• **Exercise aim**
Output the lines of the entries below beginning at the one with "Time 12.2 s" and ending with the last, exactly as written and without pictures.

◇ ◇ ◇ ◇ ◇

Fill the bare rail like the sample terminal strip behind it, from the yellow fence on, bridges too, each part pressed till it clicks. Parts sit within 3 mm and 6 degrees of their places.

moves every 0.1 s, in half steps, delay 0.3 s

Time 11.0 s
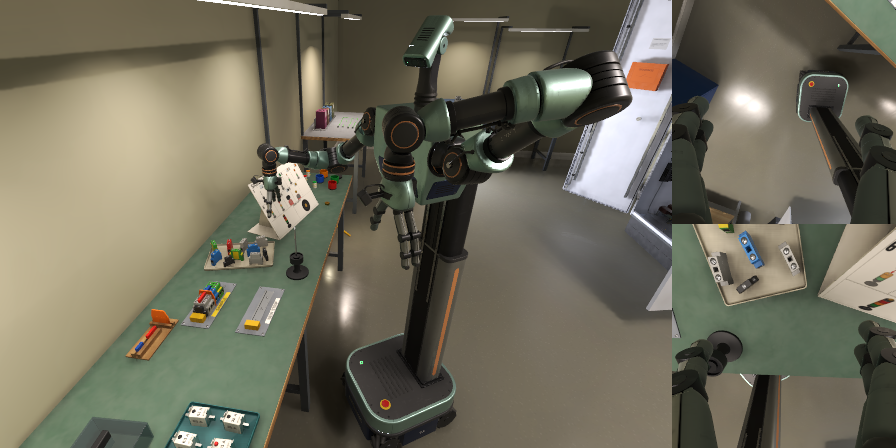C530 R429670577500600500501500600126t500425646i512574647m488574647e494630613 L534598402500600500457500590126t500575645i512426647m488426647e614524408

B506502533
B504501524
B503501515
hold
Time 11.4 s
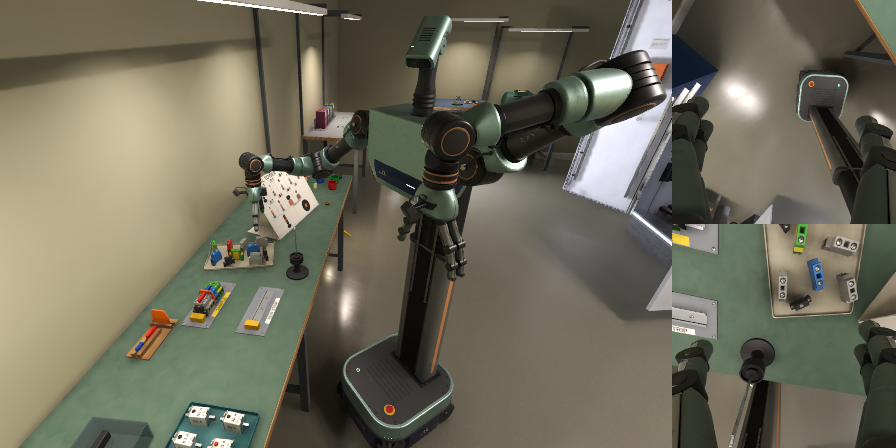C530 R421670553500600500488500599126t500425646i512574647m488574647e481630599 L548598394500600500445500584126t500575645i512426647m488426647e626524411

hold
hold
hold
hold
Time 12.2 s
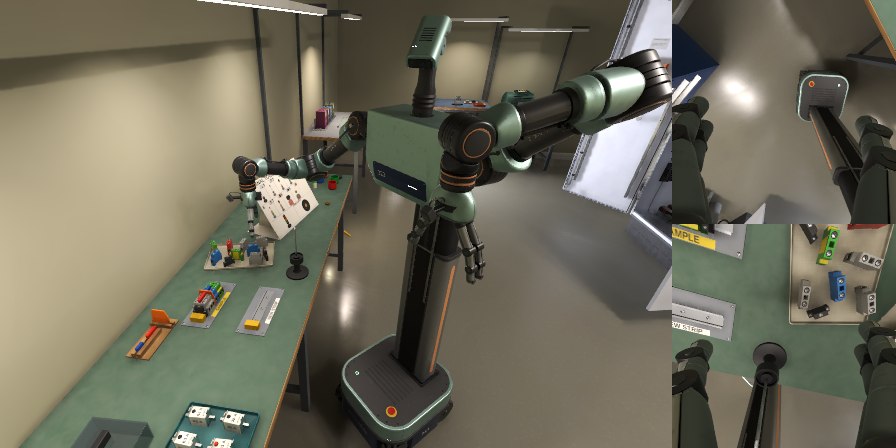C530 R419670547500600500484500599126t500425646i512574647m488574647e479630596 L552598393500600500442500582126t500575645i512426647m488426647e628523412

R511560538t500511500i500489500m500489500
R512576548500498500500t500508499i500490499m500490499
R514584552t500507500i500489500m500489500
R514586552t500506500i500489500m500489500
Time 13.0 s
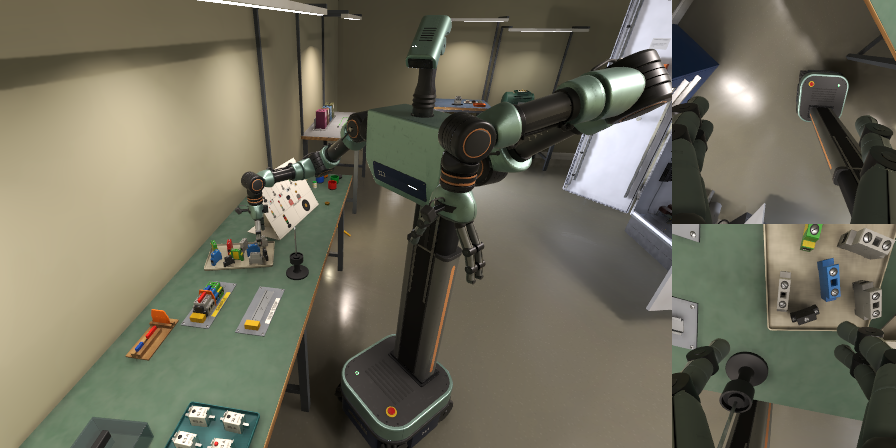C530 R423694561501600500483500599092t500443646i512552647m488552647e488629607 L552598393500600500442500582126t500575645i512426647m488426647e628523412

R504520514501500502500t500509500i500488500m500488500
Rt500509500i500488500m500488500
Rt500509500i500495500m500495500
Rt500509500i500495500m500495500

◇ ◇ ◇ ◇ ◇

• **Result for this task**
Time 12.2 s
C530 R419670547500600500484500599126t500425646i512574647m488574647e479630596 L552598393500600500442500582126t500575645i512426647m488426647e628523412

R511560538t500511500i500489500m500489500
R512576548500498500500t500508499i500490499m500490499
R514584552t500507500i500489500m500489500
R514586552t500506500i500489500m500489500
Time 13.0 s
C530 R423694561501600500483500599092t500443646i512552647m488552647e488629607 L552598393500600500442500582126t500575645i512426647m488426647e628523412

R504520514501500502500t500509500i500488500m500488500
Rt500509500i500488500m500488500
Rt500509500i500495500m500495500
Rt500509500i500495500m500495500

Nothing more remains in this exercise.